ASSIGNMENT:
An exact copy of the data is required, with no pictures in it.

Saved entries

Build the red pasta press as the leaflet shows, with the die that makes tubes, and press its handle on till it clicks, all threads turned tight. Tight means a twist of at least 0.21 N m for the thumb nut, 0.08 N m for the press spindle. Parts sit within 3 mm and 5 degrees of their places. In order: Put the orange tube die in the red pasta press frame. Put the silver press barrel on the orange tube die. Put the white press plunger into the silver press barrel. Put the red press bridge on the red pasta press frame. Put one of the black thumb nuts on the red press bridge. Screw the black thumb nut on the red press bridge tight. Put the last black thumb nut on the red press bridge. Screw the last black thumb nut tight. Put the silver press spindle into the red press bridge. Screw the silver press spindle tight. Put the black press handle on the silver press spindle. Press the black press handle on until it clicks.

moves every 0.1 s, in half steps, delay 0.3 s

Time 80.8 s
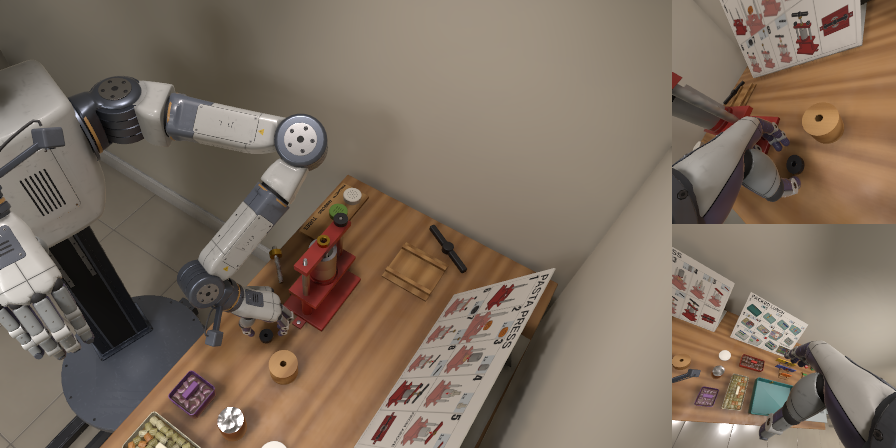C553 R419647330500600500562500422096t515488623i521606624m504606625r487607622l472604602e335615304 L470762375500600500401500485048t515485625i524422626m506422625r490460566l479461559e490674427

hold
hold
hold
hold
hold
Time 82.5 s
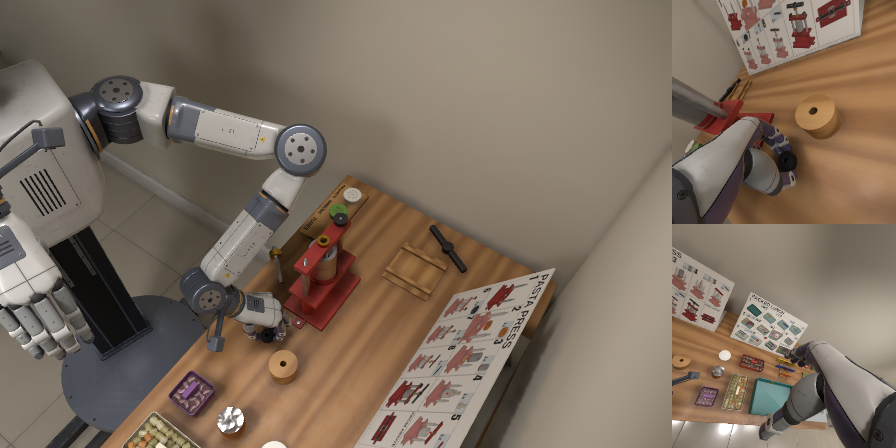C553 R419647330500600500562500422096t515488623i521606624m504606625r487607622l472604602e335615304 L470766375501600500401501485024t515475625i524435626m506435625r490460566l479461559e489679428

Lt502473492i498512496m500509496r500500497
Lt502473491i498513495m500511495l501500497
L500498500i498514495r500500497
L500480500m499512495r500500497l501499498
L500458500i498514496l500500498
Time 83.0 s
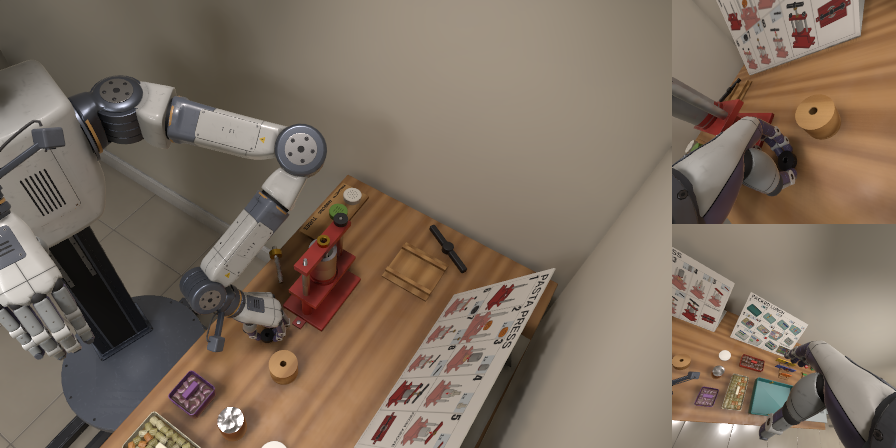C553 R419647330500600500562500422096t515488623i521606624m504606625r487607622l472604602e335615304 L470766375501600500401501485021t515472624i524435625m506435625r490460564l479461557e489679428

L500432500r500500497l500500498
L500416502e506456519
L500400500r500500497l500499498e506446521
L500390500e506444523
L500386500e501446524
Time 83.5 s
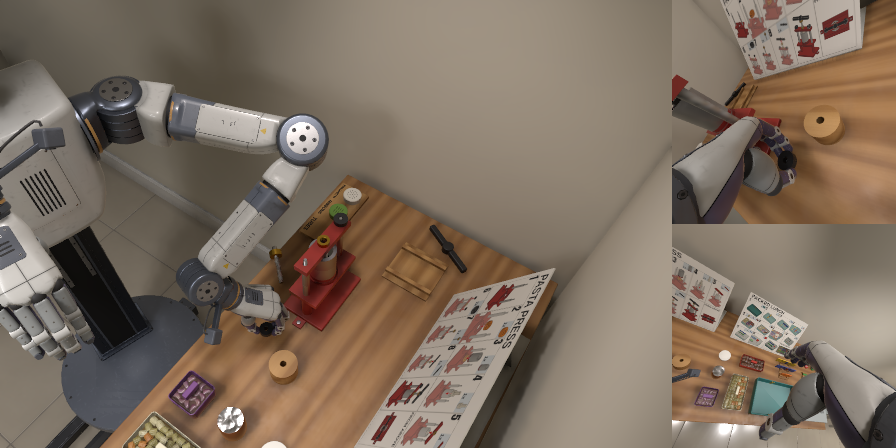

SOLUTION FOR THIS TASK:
Build the red pasta press as the leaflet shows, with the die that makes tubes, and press its handle on till it clicks, all threads turned tight. Tight means a twist of at least 0.21 N m for the thumb nut, 0.08 N m for the press spindle. Parts sit within 3 mm and 5 degrees of their places. In order: Put the orange tube die in the red pasta press frame. Put the silver press barrel on the orange tube die. Put the white press plunger into the silver press barrel. Put the red press bridge on the red pasta press frame. Put one of the black thumb nuts on the red press bridge. Screw the black thumb nut on the red press bridge tight. Put the last black thumb nut on the red press bridge. Screw the last black thumb nut tight. Put the silver press spindle into the red press bridge. Screw the silver press spindle tight. Put the black press handle on the silver press spindle. Press the black press handle on until it clicks.

moves every 0.1 s, in half steps, delay 0.3 s

Time 80.8 s
C553 R419647330500600500562500422096t515488623i521606624m504606625r487607622l472604602e335615304 L470762375500600500401500485048t515485625i524422626m506422625r490460566l479461559e490674427

hold
hold
hold
hold
hold
Time 82.5 s
C553 R419647330500600500562500422096t515488623i521606624m504606625r487607622l472604602e335615304 L470766375501600500401501485024t515475625i524435626m506435625r490460566l479461559e489679428

Lt502473492i498512496m500509496r500500497
Lt502473491i498513495m500511495l501500497
L500498500i498514495r500500497
L500480500m499512495r500500497l501499498
L500458500i498514496l500500498
Time 83.0 s
C553 R419647330500600500562500422096t515488623i521606624m504606625r487607622l472604602e335615304 L470766375501600500401501485021t515472624i524435625m506435625r490460564l479461557e489679428

L500432500r500500497l500500498
L500416502e506456519
L500400500r500500497l500499498e506446521
L500390500e506444523
L500386500e501446524
Time 83.5 s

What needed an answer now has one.